First - I am using the Azure CLI & OpenApi spec to publish my functions post-deployment.


    az apim api import `
        --path 'my-function' `
        -g 'rg-someresourcegroup' `
        --api-id 'MyFunction' `
        --description 'This is my function' `
        --service-name 'apim-instance' `
        --specification-format 'OpenApi' `
        --specification-url 'https://func-myfunction.azurewebsites.net/api/openapi/v3.json' `
        --display-name 'MyFunction' `
        --api-version 'v1' `
        --api-version-set-id 'MyFunction-v1' `
        --subscription-key-header-name "Ocp-Apim-Subscription-Key" `
        --subscription-key-query-param-name "subscription-key" `
        --protocols "https"

The named value that gets created in APIM this way uses the Azure Function Resource Name + key - in the example above that would be func-myfunctionkey.

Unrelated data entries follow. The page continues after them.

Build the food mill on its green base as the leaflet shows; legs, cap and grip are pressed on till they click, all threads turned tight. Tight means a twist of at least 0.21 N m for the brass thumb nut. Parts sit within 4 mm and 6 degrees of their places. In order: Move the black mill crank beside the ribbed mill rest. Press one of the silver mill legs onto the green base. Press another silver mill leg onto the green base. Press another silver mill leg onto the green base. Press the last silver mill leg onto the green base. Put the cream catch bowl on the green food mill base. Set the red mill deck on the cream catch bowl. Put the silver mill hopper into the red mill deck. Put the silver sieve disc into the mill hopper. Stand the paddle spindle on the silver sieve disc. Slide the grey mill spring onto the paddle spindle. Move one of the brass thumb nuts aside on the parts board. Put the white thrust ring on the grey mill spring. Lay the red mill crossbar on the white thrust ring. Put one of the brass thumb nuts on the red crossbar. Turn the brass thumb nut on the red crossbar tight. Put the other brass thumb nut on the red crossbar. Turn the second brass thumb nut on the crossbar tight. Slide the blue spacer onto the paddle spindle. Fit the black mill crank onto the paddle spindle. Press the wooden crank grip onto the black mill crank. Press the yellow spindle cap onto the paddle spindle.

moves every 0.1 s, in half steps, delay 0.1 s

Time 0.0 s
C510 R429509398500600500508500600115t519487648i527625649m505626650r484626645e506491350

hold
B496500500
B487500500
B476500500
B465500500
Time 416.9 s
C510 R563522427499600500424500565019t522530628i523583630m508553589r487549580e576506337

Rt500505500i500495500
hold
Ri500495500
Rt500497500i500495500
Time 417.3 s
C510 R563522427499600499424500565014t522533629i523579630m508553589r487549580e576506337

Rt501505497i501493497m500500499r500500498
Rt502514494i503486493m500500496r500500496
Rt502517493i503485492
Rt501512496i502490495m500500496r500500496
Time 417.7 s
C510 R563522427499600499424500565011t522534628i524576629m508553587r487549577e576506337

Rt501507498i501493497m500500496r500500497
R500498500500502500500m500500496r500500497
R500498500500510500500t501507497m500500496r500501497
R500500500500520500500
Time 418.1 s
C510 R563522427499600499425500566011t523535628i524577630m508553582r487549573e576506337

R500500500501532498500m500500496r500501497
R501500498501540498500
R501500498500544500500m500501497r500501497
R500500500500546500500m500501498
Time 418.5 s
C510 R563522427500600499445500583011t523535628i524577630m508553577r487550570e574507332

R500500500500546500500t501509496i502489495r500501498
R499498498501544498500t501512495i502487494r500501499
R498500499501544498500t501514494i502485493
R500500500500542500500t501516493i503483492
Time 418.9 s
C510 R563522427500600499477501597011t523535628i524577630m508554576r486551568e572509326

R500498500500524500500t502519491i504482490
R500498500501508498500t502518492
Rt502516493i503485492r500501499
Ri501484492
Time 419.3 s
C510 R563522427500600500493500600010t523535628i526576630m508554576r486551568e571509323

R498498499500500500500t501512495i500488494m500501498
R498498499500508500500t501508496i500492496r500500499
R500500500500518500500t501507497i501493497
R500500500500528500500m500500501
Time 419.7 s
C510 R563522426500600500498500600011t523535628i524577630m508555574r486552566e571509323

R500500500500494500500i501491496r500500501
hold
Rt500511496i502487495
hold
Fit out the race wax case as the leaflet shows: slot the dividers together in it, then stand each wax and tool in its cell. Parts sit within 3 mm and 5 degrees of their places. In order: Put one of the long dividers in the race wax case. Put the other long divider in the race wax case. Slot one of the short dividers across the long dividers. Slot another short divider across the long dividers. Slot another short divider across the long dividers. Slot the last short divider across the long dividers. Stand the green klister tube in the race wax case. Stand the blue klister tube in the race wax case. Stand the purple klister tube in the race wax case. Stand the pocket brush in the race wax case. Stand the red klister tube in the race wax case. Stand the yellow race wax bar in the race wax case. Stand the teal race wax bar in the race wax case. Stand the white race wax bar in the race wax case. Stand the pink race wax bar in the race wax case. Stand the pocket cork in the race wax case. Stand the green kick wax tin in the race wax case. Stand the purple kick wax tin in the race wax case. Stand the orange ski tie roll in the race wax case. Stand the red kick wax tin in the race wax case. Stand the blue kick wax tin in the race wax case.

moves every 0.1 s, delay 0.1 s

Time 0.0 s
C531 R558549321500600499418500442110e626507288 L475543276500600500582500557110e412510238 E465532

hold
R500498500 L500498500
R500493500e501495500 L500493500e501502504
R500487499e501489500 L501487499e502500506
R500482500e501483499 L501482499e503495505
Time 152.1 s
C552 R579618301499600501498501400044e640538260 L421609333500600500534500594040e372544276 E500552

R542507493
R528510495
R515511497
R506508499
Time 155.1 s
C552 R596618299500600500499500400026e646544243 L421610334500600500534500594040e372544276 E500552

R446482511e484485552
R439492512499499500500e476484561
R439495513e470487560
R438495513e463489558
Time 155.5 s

I am passing this value into my CI/CD task & Powershell script using the parameter $WebAppName.

Here is the policy snippet I am using to auto-add the x-functions-key to the function (you can also modify this to use the ?code= param if desired).


<policies>
    <inbound>
        <base />

        <set-header name="x-functions-key" exists-action="override">
            <value>@@function-key@@</value>
        </set-header>
        <!-- Other policy stuff here -->
    </inbound>
    <!-- Other policy stuff here -->
</policies>

Then in my pipeline - I'm doing a 'replace tokens'-style task using powershell & uploading this policy document to the APIM endpoint.


Write-Host `n"Creating default inbound policy for Api: $ApiName"
$apimContext = New-AzApiManagementContext -ResourceGroupName $ResourceGroupName -ServiceName $ServiceName

$path = './apim-default-api-policy.xml'

## Replace the @@function-key@@ with the correct value.
$xml = (Get-Content -Raw $path) -Replace "@@function-key@@", "{{$WebAppName-key}}"

Set-AzApiManagementPolicy -Context $apimContext `
                          -Format 'application/vnd.ms-azure-apim.policy.raw+xml' `
                          -ApiId $ApiName `
                          -Policy $xml

Write-Host `n"Set policy for $ApiName"

Note that I'm using the az CLI for the import & Azure Powershell for the policy update - at the time of writing (05/2023) - the az CLI does not appear to support policy manipulation like this - hopefully, this feature is added down the line.